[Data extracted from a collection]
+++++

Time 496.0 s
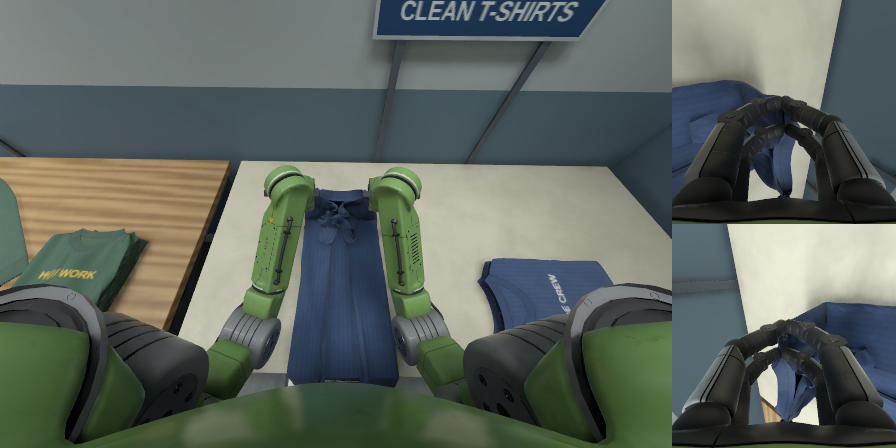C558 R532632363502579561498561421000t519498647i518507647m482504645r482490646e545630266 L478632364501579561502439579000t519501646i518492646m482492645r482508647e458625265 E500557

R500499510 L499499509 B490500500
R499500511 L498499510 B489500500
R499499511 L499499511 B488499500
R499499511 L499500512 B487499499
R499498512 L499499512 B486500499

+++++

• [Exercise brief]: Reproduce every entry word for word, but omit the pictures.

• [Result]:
Time 496.0 s
C558 R532632363502579561498561421000t519498647i518507647m482504645r482490646e545630266 L478632364501579561502439579000t519501646i518492646m482492645r482508647e458625265 E500557

R500499510 L499499509 B490500500
R499500511 L498499510 B489500500
R499499511 L499499511 B488499500
R499499511 L499500512 B487499499
R499498512 L499499512 B486500499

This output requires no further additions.